JONATHAN OPPENHEIM likes the occasional flutter, however the object of his curiosity is a bit more rarefied than horse racing or the one-armed bandit. A quantum physicist at College Faculty London, Oppenheim likes to make bets on the basic nature of actuality – and his newest considerations space-time itself.
The 2 nice theories of physics are basically at odds. In a single nook, you’ve basic relativity, which says that gravity is the results of mass warping space-time, envisaged as a sort of stretchy sheet. Within the different, there’s quantum principle, which explains the subatomic world and holds that every one matter and vitality is available in tiny, discrete chunks.
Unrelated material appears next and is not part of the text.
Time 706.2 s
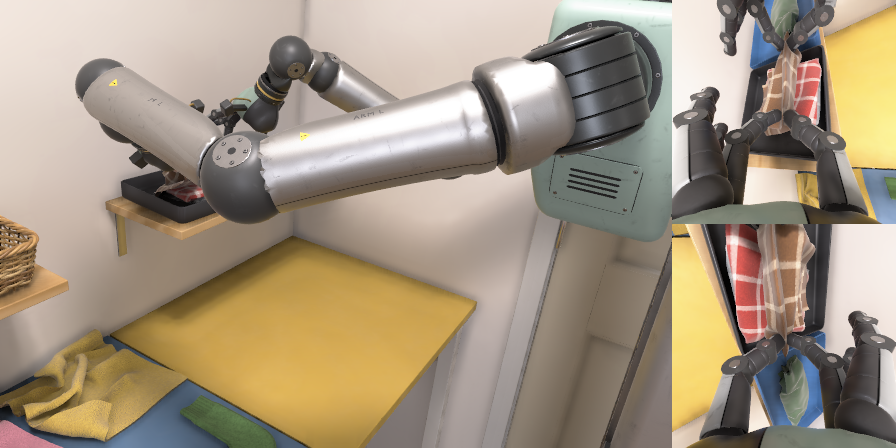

Put them collectively and you possibly can describe a lot of actuality. The one drawback is which you can’t put them collectively: the grainy arithmetic of quantum principle and the graceful description of space-time don’t mesh.
Most physicists reckon the answer is to “quantise” gravity, or to indicate how space-time is available in tiny quanta, just like the three different forces of nature. In impact, meaning tweaking basic relativity so it suits into the quantum mould, a activity that has occupied researchers for nearly a century already. However Oppenheim wonders if this assumption is perhaps mistaken, which is why he made a 5000:1 wager that space-time isn’t finally quantum.
New Scientist caught up with him to seek out out what makes him suppose standard knowledge is perhaps misguided right here, how the query is perhaps resolved with experiments – and why physicists love an excellent wager.